Handling Missing Data
---------------------

Note that there are some blank spaces which are missing values. To
handle missing data, typical methods include *imputation* and
*deletion*, where imputation replaces missing values with substituted
ones, while deletion ignores missing values. Here we will consider
imputation.

We split the ``data`` into ``inputs`` and ``outputs`` by creating new
tables and specifying the columns desired, where the former takes the
first two columns while the latter only keeps the last column.
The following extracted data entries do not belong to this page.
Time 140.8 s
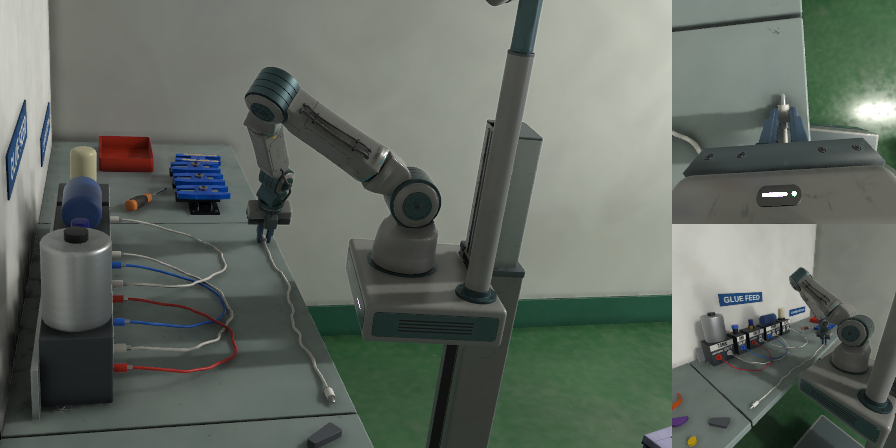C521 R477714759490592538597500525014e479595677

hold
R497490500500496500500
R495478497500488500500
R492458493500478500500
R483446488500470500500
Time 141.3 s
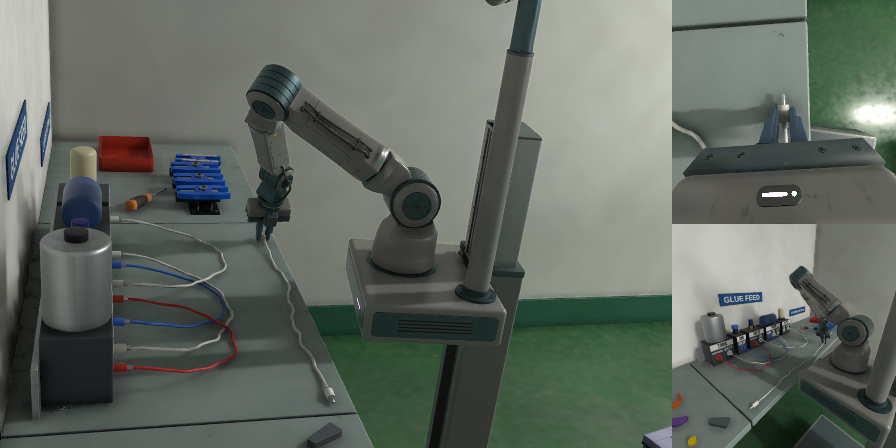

For
numerical values in ``inputs`` that are missing, we replace the missing
data entries with the mean value of the same column.

.. code:: java

    Table inputs = data.create(data.columns());
    inputs.removeColumns("Price");
    Table outputs = data.select("Price");
    
    Column col = inputs.column("NumRooms");
    col.set(col.isMissing(), (int) inputs.nCol("NumRooms").mean());
    inputs


.. parsed-literal::
    :class: output

     NumRooms  |  Alley  |
    ----------------------
            3  |   Pave  |
            2  |         |
            4  |         |
            3  |         |


For categorical or discrete values in ``inputs``, we consider missing
data or null as a category. Since the "Alley" column only takes two
types of categorical values "Pave" and an empty string which represents
missing data/null, ``tablesaw`` can automatically convert this column to
two columns. We will modify these two columns to assign a name to them
which will be "Alley\_Pave" and "Alley\_nan". A row whose alley type is
"Pave" will set values of "Alley\_Pave" and "Alley\_nan" to true and
false. A row with a missing alley type will set their values to false
and true. After this, we will add these columns to the original
data/table but converting them to double so it changes true and false to
1 and 0 respectively. Finally, we remove the original column "Alley".

.. code:: java

    StringColumn col = (StringColumn) inputs.column("Alley");
    List<BooleanColumn> dummies = col.getDummies();
    inputs.removeColumns(col);
    inputs.addColumns(DoubleColumn.create("Alley_Pave", dummies.get(0).asDoubleArray()), 
                      DoubleColumn.create("Alley_nan", dummies.get(1).asDoubleArray())
                     );
    inputs


.. parsed-literal::
    :class: output

     NumRooms  |  Alley_Pave  |  Alley_nan  |
    -----------------------------------------
            3  |           1  |          0  |
            2  |           0  |          1  |
            4  |           0  |          1  |
            3  |           0  |          1  |


Conversion to the NDArray Format
--------------------------------

Now that all the entries in ``inputs`` and ``outputs`` are numerical,
they can be converted to the ``NDArray`` format. Once data are in this
format, they can be further manipulated with those NDArray
functionalities that we have introduced in :numref:`sec_NDArray`.

.. code:: java

    NDManager nd = NDManager.newBaseManager();
    NDArray x = nd.create(inputs.as().doubleMatrix());
    NDArray y = nd.create(outputs.as().intMatrix());
    x


.. parsed-literal::
    :class: output

    ND: (4, 3) gpu(0) float64
    [[3., 1., 0.],
     [2., 0., 1.],
     [4., 0., 1.],
     [3., 0., 1.],
    ]


.. code:: java

    y


.. parsed-literal::
    :class: output

    ND: (4, 1) gpu(0) int32
    [[127500],
     [106000],
     [178100],
     [140000],
    ]


Summary
-------

-  Like many other extension packages in the vast ecosystem of Java,
   ``tablesaw`` can work together with ``NDArray``.
-  Imputation and deletion can be used to handle missing data.

Exercises
---------

Create a raw dataset with more rows and columns.

1. Delete the column with the most missing values.
2. Convert the preprocessed dataset to the ``NDArray`` format.